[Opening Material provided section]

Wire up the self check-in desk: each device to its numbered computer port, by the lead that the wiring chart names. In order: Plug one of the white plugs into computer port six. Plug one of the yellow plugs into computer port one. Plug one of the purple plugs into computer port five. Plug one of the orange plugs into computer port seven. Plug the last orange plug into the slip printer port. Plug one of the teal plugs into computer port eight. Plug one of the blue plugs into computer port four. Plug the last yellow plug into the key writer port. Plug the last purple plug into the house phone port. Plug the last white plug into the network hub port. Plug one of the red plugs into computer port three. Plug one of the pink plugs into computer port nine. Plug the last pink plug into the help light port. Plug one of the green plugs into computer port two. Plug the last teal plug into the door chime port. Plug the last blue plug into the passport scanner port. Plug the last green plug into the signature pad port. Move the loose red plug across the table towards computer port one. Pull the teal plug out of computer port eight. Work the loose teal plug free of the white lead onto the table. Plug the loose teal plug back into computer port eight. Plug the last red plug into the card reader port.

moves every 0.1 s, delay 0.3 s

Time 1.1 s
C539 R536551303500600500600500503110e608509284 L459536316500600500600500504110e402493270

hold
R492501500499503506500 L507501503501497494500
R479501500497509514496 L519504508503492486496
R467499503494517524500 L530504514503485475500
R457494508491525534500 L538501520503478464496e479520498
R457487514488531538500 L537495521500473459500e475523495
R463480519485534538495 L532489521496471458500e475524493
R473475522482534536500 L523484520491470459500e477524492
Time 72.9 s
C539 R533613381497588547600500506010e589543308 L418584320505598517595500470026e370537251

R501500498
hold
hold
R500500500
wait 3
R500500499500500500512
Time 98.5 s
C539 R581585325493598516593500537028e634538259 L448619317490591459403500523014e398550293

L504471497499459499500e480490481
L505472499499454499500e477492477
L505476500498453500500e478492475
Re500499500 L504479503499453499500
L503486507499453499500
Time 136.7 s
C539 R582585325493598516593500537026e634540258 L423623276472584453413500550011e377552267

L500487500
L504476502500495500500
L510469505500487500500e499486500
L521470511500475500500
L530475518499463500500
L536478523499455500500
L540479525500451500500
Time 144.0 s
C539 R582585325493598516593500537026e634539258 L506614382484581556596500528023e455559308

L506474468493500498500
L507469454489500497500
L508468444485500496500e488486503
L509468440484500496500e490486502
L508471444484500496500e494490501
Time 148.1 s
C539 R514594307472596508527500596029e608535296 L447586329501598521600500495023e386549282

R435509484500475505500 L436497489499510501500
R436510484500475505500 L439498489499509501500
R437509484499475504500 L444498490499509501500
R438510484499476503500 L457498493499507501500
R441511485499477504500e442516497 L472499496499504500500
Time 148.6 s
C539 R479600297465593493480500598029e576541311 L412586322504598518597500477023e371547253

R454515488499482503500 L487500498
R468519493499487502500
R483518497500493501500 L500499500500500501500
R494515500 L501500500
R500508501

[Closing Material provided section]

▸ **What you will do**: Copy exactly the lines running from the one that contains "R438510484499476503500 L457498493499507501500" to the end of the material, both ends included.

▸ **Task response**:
R438510484499476503500 L457498493499507501500
R441511485499477504500e442516497 L472499496499504500500
Time 148.6 s
C539 R479600297465593493480500598029e576541311 L412586322504598518597500477023e371547253

R454515488499482503500 L487500498
R468519493499487502500
R483518497500493501500 L500499500500500501500
R494515500 L501500500
R500508501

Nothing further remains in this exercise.